Özgürlüğe kavuşana dek
Kenan Ayaz’la Kıbrıs’ta bulunduğu süreçte siyasal faaliyetler de yürüten Kozakou, “Kenan Ayaz’la ve Kürt mücadelesine verdiği destekle gurur duyuyorum. Özgürlüğüne kavuşana kadar onun yanındayım ve birlikte Kürdistan’a özgürlük ve Kıbrıs’a özgürlük için mücadeleye devam edeceğiz” diye ekledi.

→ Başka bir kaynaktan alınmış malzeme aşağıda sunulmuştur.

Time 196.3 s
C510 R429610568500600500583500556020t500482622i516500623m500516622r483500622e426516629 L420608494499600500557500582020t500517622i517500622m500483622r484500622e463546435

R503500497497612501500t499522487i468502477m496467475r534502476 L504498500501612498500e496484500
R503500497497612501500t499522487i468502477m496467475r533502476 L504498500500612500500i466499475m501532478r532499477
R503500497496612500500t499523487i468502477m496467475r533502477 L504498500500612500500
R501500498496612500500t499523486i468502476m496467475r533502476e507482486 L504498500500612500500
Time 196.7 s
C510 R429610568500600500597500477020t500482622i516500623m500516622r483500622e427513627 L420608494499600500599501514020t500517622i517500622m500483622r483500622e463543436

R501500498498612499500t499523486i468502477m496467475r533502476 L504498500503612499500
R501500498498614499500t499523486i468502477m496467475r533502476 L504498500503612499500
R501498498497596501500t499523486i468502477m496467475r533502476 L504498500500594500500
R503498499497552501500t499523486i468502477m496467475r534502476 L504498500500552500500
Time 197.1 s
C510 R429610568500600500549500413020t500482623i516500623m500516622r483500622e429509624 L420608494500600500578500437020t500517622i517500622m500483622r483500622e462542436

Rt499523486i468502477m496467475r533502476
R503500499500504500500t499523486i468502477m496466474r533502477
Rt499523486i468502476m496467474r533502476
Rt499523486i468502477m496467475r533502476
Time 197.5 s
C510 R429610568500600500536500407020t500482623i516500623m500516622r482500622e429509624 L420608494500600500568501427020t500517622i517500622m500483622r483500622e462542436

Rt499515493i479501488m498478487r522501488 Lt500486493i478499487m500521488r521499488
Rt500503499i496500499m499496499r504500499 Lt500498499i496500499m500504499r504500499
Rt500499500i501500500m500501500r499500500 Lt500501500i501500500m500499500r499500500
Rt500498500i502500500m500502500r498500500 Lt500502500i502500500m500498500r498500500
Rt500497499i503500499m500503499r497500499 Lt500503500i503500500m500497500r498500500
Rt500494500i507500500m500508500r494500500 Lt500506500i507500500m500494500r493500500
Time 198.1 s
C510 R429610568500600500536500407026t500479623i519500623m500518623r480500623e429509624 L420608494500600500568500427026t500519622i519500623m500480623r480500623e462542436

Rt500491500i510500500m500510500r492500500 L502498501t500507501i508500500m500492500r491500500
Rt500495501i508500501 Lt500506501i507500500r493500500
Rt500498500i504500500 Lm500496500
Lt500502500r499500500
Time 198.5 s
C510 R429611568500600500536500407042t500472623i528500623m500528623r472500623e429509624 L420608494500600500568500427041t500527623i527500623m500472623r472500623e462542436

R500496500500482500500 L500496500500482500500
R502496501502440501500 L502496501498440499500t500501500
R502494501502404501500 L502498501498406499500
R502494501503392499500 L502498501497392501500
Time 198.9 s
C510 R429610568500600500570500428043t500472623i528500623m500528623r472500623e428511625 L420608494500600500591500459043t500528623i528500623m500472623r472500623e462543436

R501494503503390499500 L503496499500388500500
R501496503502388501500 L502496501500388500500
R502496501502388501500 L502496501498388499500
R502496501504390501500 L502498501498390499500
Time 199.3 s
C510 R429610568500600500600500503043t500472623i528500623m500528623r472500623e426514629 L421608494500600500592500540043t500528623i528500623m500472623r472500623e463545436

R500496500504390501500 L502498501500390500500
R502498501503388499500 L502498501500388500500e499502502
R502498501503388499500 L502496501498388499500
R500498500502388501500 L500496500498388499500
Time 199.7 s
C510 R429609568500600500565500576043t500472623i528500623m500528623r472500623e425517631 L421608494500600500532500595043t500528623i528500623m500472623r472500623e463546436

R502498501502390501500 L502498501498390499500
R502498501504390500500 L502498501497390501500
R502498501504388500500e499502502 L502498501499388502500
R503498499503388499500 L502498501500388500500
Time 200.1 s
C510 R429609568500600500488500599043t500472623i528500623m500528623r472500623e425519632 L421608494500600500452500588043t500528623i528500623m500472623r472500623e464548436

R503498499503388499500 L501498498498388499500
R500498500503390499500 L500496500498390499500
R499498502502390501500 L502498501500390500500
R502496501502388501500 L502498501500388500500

Yeşiller Partisi Genel Başkanı George Perdikes de karara tepki göstererek, “Şimdi daha kötüsünün olmamasını bekliyoruz. Kıbrıs hükümetinin Kenan Ayaz’ın cezasını çekmek üzere Kıbrıs’a iadesini talep etmesini bekliyoruz” dedi.
* * *
Almanya zulmünün bir halkası
Azadî Hukuk Bürosu, Kenan Ayaz’ın siyasi faaliyetlerinden dolayı ceza aldığına işaret ederek, “PKK üyeliği davalarında sıklıkla olduğu gibi herhangi bir bireysel suçla itham edilmedi. Ayaz, özellikle toplantı ve etkinlikleri organize etmek ve bağış toplama faaliyetlerine katılmakla suçlanıyordu” hatırlatmasında bulundu. Ayaz’ın siyasi faaliyetleri nedeniyle 12 yıl Türkiye’de hapis yattığını, 2013 yılından bu yana Kıbrıs’ta tanınmış bir siyasi mülteci olarak yaşadığını, kamuoyu tepkisi ve protestolara rağmen 2023’te Almanya’ya iade edildiğini hatırlatan Azadî şu açıklamada bulundu: “Ne yazık ki bugünkü karar, Alman devletinin Kürt Özgürlük Hareketi’ne karşı arttırdığı zulümle birebir örtüşüyor. Sözde jeopolitik çıkarlar giderek daha fazla temel hakların ve insan haklarının üzerinde tutuluyor ve insanlar şiddet içermeyen siyasi çalışmaları nedeniyle giderek daha fazla cezalandırılıyor. Bu karar, Kürt toplumuna yönelik baskı ve sömürüye karşı mücadele eden Kürtlere yönelik utanç verici ceza zincirinin bir başka halkasıdır. Alman hükümeti savaş yanlılarının yanında yer almaya devam etmektedir. Ortadoğu'da barış için sorumluluk almak ve Kürdistan sorununa siyasi bir çözümün yolunu açmaya yardımcı olmak yerine, kendisini ve siyasi tutumunu yargının arkasına saklıyor.”
* * *
Adaletle ilgisi yok
Hamburg Parlamentosu'ndaki Die Linke (Sol Parti) parlamento grubunun adalet politikaları sözcüsü Cansu Özdemir de karara tepkisini şöyle dile getirdi: “Bu karar, hukuk devleti olduğu gibi Türkiye ve Kürdistan’daki muhalif kesim için de ciddi bir uyarı. Bu bir saçmalık: Ayaz’ın suçlandığı legal eylemlerin suç olarak kabul edilmesinin sebebi Almanya’nın PKK yasağı bahanesi ile Erdoğan rejimine verdiği desteğin sonucudur. Eğer Alman hukuk devleti bu tarz siyasi kararlara müsaade ediyorsa burada adaletten söz edilemez. Bu nedenle PKK yasağının derhal kaldırılması şarttır.”